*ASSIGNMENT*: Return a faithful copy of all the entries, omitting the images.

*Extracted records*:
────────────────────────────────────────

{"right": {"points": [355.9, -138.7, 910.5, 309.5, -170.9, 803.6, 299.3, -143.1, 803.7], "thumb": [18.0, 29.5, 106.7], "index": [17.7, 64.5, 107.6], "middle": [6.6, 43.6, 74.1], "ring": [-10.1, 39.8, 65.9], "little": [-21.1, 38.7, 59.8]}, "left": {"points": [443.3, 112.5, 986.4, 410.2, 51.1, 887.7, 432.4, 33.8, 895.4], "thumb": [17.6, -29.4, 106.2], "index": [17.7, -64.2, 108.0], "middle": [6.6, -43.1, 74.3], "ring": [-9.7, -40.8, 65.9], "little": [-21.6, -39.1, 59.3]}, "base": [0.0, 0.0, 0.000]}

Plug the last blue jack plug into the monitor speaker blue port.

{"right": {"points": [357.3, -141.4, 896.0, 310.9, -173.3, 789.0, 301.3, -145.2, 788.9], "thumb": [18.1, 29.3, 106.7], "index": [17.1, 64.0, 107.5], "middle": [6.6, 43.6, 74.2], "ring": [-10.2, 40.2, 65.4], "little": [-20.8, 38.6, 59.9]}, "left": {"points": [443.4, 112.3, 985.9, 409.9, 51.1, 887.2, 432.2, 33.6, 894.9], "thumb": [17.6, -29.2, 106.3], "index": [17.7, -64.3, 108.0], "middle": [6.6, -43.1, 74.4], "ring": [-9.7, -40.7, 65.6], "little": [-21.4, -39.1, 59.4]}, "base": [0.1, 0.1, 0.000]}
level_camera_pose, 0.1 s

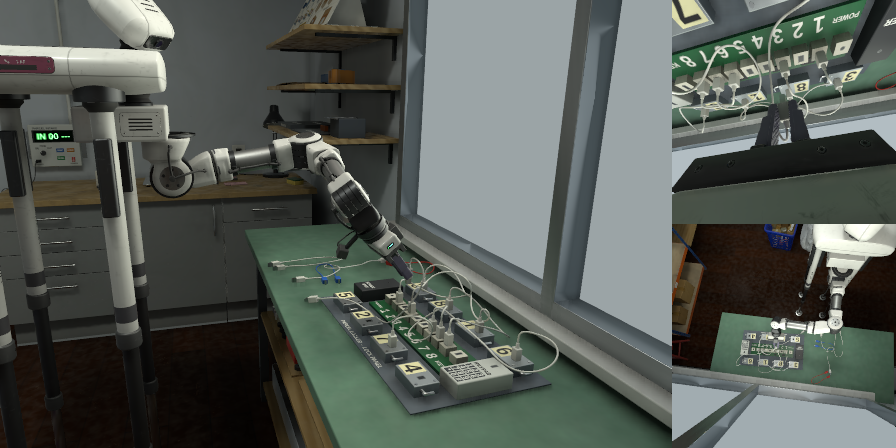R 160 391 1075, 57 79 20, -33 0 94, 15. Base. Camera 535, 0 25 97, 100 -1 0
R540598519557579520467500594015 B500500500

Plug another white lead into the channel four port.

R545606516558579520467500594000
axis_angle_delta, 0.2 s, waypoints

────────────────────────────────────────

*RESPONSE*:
{"right": {"points": [355.9, -138.7, 910.5, 309.5, -170.9, 803.6, 299.3, -143.1, 803.7], "thumb": [18.0, 29.5, 106.7], "index": [17.7, 64.5, 107.6], "middle": [6.6, 43.6, 74.1], "ring": [-10.1, 39.8, 65.9], "little": [-21.1, 38.7, 59.8]}, "left": {"points": [443.3, 112.5, 986.4, 410.2, 51.1, 887.7, 432.4, 33.8, 895.4], "thumb": [17.6, -29.4, 106.2], "index": [17.7, -64.2, 108.0], "middle": [6.6, -43.1, 74.3], "ring": [-9.7, -40.8, 65.9], "little": [-21.6, -39.1, 59.3]}, "base": [0.0, 0.0, 0.000]}

Plug the last blue jack plug into the monitor speaker blue port.

{"right": {"points": [357.3, -141.4, 896.0, 310.9, -173.3, 789.0, 301.3, -145.2, 788.9], "thumb": [18.1, 29.3, 106.7], "index": [17.1, 64.0, 107.5], "middle": [6.6, 43.6, 74.2], "ring": [-10.2, 40.2, 65.4], "little": [-20.8, 38.6, 59.9]}, "left": {"points": [443.4, 112.3, 985.9, 409.9, 51.1, 887.2, 432.2, 33.6, 894.9], "thumb": [17.6, -29.2, 106.3], "index": [17.7, -64.3, 108.0], "middle": [6.6, -43.1, 74.4], "ring": [-9.7, -40.7, 65.6], "little": [-21.4, -39.1, 59.4]}, "base": [0.1, 0.1, 0.000]}
level_camera_pose, 0.1 s

R 160 391 1075, 57 79 20, -33 0 94, 15. Base. Camera 535, 0 25 97, 100 -1 0
R540598519557579520467500594015 B500500500

Plug another white lead into the channel four port.

R545606516558579520467500594000
axis_angle_delta, 0.2 s, waypoints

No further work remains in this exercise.